1
votes

I want to get the index of \ from a file

It enters into a state (with >> prompt) from which I have to do Ctrl+z to come out of pig and then have to explicitly go to pig again

The code I use is

grunt> A = LOAD 'data.txt' USING PigStorage(',') AS (username:chararray, address:char array);

grunt> B = FOREACH A GENERATE INDEXOF(username, '\', 0);

>>

But when I try the same thing for other chars, I get the output The code being

grunt> A = LOAD 'data.txt' USING PigStorage(',') AS (username:chararray, address:char array);

grunt> B = FOREACH A GENERATE INDEXOF(username, 'a', 0);

grunt> DUMP B;

Output:

-1
-1
.
.
.

It even works for chars /, <, > and most of the chars I have tried. Just not for \ Please suggest a solution.

Thank you.

3

3 Answers

1
votes

\ is a metacharacter in Java strings. It allows you to specify characters like tab (\t), newline (\n), and more. It also allows you to embed a single quote, so that it doesn't terminate the string. For example, to make a string consisting of a single quote in Pig, you would use '\''. Hence, in your example, you are "escaping" the single quote, and Pig is trying to interpret everything after it as part of your string.

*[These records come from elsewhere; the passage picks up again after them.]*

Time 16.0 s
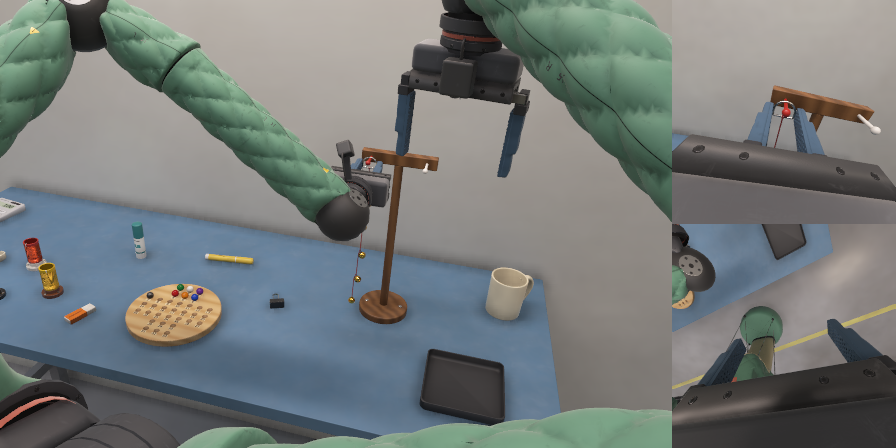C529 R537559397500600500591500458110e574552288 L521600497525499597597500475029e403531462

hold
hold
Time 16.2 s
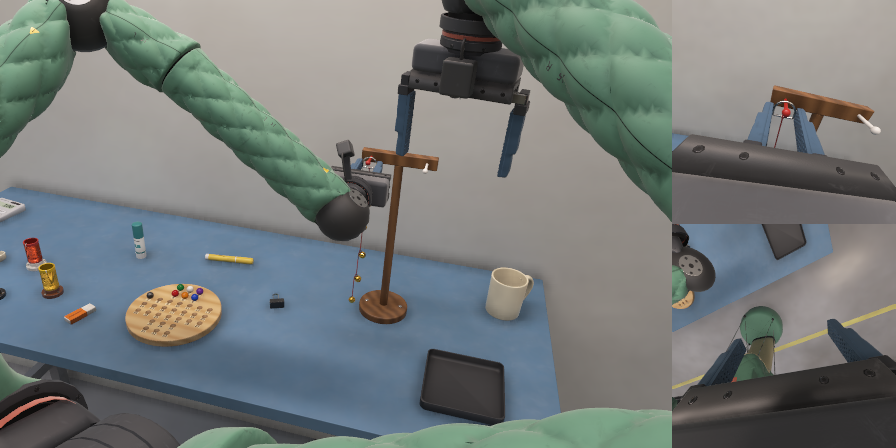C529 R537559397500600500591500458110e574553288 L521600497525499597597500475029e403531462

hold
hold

Now, because you might want to have a backslash in a string, you can also escape it. Try using '\\' and you should get the output you are looking for.

1
votes

I tried using '\' too, used the unicode character for \ None of them worked.

I suggest using the function REGEX

0
votes

In Pig 0.13.0 Even if we try '\\' it goes into listening mode e.g.

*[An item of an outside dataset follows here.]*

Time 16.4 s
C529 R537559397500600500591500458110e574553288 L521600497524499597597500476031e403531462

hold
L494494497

grunt> A = LOAD 'data.txt' USING PigStorage(',') AS (username:chararray, address:char array);

grunt>-- This will go into listening mode

grunt> B = FOREACH A GENERATE INDEXOF(username, '\\', 0);

>>

So tried using unicode character '\u005C' instead of '\' symbol for getting index

grunt> B = FOREACH A GENERATE INDEXOF(username, '\\u005C', 0); This is also not working.

So tried another alternative from bit of hack.

grunt> B = FOREACH A GENERATE INDEXOF(username, TRIM('\\ '), 0);

This is working and the previous issue of going into listening mode as '\\' is escaping the ' which makes it to go into listening mode thus using space and trim it got resolved.